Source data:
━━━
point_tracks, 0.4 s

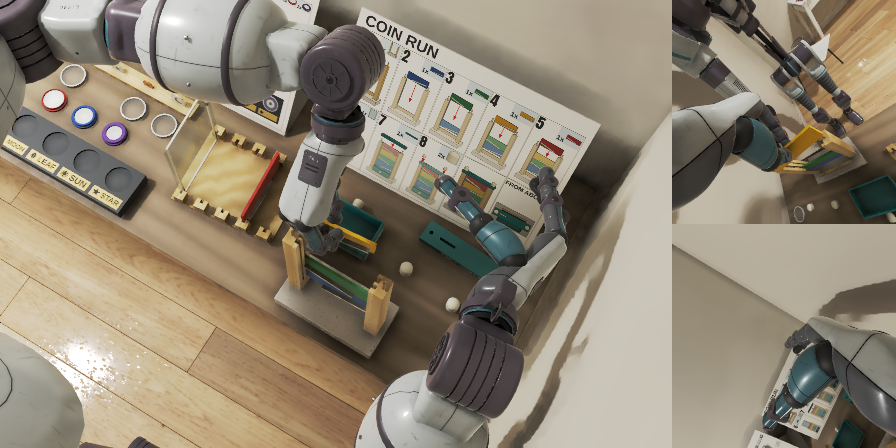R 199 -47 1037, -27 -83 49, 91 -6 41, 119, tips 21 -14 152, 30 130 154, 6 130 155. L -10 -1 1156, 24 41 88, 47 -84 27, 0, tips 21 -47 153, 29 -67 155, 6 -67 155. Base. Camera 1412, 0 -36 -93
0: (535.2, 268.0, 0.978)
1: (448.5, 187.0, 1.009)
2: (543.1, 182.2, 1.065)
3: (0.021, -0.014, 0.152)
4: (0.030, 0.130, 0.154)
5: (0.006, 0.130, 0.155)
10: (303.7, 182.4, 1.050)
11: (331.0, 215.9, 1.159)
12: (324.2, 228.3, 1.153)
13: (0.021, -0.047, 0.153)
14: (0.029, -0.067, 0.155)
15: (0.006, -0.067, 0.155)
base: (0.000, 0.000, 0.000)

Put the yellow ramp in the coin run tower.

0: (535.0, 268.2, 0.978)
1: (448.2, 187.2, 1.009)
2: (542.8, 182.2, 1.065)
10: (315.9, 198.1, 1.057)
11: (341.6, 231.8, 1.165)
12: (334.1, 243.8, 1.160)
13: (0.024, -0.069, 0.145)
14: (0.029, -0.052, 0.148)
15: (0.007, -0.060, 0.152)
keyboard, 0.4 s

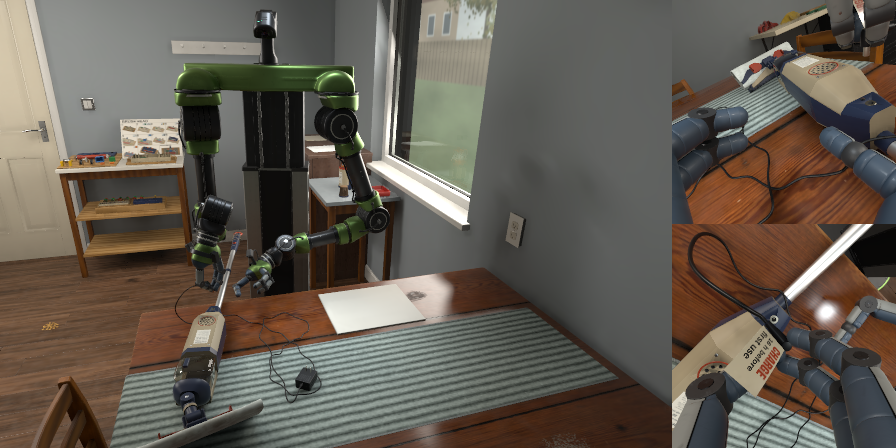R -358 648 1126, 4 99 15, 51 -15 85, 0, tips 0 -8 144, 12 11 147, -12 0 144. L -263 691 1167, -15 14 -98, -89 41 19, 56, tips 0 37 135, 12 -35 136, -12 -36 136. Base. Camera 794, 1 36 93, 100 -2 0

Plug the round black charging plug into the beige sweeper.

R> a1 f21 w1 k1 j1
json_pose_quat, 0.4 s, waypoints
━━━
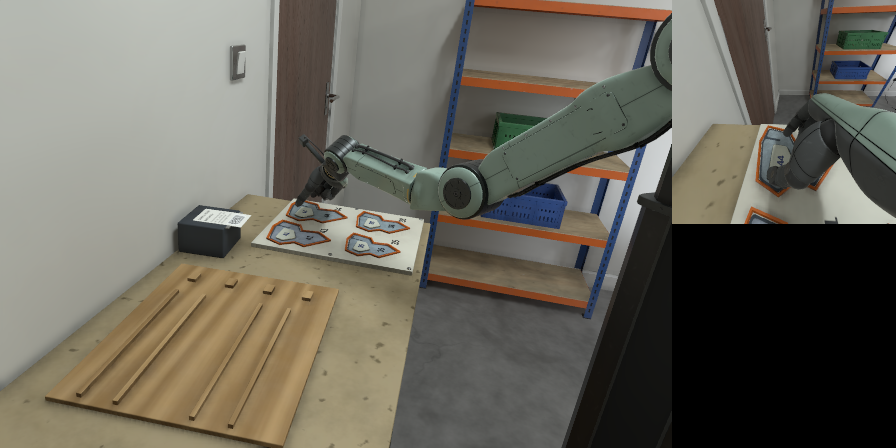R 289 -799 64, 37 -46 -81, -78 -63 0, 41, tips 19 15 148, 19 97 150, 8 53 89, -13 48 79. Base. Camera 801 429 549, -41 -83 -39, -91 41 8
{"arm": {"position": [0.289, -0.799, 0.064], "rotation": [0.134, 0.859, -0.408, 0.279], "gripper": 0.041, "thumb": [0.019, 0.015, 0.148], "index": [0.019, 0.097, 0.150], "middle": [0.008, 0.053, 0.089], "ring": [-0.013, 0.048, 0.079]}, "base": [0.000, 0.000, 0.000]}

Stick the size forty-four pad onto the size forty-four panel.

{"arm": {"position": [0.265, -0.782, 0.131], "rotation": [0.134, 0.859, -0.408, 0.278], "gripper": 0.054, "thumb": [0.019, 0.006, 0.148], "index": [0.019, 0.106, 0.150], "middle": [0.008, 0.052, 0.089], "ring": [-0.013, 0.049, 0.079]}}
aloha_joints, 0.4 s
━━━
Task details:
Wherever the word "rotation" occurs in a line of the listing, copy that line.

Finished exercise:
{"arm": {"position": [0.289, -0.799, 0.064], "rotation": [0.134, 0.859, -0.408, 0.279], "gripper": 0.041, "thumb": [0.019, 0.015, 0.148], "index": [0.019, 0.097, 0.150], "middle": [0.008, 0.053, 0.089], "ring": [-0.013, 0.048, 0.079]}, "base": [0.000, 0.000, 0.000]}
{"arm": {"position": [0.265, -0.782, 0.131], "rotation": [0.134, 0.859, -0.408, 0.278], "gripper": 0.054, "thumb": [0.019, 0.006, 0.148], "index": [0.019, 0.106, 0.150], "middle": [0.008, 0.052, 0.089], "ring": [-0.013, 0.049, 0.079]}}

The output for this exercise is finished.